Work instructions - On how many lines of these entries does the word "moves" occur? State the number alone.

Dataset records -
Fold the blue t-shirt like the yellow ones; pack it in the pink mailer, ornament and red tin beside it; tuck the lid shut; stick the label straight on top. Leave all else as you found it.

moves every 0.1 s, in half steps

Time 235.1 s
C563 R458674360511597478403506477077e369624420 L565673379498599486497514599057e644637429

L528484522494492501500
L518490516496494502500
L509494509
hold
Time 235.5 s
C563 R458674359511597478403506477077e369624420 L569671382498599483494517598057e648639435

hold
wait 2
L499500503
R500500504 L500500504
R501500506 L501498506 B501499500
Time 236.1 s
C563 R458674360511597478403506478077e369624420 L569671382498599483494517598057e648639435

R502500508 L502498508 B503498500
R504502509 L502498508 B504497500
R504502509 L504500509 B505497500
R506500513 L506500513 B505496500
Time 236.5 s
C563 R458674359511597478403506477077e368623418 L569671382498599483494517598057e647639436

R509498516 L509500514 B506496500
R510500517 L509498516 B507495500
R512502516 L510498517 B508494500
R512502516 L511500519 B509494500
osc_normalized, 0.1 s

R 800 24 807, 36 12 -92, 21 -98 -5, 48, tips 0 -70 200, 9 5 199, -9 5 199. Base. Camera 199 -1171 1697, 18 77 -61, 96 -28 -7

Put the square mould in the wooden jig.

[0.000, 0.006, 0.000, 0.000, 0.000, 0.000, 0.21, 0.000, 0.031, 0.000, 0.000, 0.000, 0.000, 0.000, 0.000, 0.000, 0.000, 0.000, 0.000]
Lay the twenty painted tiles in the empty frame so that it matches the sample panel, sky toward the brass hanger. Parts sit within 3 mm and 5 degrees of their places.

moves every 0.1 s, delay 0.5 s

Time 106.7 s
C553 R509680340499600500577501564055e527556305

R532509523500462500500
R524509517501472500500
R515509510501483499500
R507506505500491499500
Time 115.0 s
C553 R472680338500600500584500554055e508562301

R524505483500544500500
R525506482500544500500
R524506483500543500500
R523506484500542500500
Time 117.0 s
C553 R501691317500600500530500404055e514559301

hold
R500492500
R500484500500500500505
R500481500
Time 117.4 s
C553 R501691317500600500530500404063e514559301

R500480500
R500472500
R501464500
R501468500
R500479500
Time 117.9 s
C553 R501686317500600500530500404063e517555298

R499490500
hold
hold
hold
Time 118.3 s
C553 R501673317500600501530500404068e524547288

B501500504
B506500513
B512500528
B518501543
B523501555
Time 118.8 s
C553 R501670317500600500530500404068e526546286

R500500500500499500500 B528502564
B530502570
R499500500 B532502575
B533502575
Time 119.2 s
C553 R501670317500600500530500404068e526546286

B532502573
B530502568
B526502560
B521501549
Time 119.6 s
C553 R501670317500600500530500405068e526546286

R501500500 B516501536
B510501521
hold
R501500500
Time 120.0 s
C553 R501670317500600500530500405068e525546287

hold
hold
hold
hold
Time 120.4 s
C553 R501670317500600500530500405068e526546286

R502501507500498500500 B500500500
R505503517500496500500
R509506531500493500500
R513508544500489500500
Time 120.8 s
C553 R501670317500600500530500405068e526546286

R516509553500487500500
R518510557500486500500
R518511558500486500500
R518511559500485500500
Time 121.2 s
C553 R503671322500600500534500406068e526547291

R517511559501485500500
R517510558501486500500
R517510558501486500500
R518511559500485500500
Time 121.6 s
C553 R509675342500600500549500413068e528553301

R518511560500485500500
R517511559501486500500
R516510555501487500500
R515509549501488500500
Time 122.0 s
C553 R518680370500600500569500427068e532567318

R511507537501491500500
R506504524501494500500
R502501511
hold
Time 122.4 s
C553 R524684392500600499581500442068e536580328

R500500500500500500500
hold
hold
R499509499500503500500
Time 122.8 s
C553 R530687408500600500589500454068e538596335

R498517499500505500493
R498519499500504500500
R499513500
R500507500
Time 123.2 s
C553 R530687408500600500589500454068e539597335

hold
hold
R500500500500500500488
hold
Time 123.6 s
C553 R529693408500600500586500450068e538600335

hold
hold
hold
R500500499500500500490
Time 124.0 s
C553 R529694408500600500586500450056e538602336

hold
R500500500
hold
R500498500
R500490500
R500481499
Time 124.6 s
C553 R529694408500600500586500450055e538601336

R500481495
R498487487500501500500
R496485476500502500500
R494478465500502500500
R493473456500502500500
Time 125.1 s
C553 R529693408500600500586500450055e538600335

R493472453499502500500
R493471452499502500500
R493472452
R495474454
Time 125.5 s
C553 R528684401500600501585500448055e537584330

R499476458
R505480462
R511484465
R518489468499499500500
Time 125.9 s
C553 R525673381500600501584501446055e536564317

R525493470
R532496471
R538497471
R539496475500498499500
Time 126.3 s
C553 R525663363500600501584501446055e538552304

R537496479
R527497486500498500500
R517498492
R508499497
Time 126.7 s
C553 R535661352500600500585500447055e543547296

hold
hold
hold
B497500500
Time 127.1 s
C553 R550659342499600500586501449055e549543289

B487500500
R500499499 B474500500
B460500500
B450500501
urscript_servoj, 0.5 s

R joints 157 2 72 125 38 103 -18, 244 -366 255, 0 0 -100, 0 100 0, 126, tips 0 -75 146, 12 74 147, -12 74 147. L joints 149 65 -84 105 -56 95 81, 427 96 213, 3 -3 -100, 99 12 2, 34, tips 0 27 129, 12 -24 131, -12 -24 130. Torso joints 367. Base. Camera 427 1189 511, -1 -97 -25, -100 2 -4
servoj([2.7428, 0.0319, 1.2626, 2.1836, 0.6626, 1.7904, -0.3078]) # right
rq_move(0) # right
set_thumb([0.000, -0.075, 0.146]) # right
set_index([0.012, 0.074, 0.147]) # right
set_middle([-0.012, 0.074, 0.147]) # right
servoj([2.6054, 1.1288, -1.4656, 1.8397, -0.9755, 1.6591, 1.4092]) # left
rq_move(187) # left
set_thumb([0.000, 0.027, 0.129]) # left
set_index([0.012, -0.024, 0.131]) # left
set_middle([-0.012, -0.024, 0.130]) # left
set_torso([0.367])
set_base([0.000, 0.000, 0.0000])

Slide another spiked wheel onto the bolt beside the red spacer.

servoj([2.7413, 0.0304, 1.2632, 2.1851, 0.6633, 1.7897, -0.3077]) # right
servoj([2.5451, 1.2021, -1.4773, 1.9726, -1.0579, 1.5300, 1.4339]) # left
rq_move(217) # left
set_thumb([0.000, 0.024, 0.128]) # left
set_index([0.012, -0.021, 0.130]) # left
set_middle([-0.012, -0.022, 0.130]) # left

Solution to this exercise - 2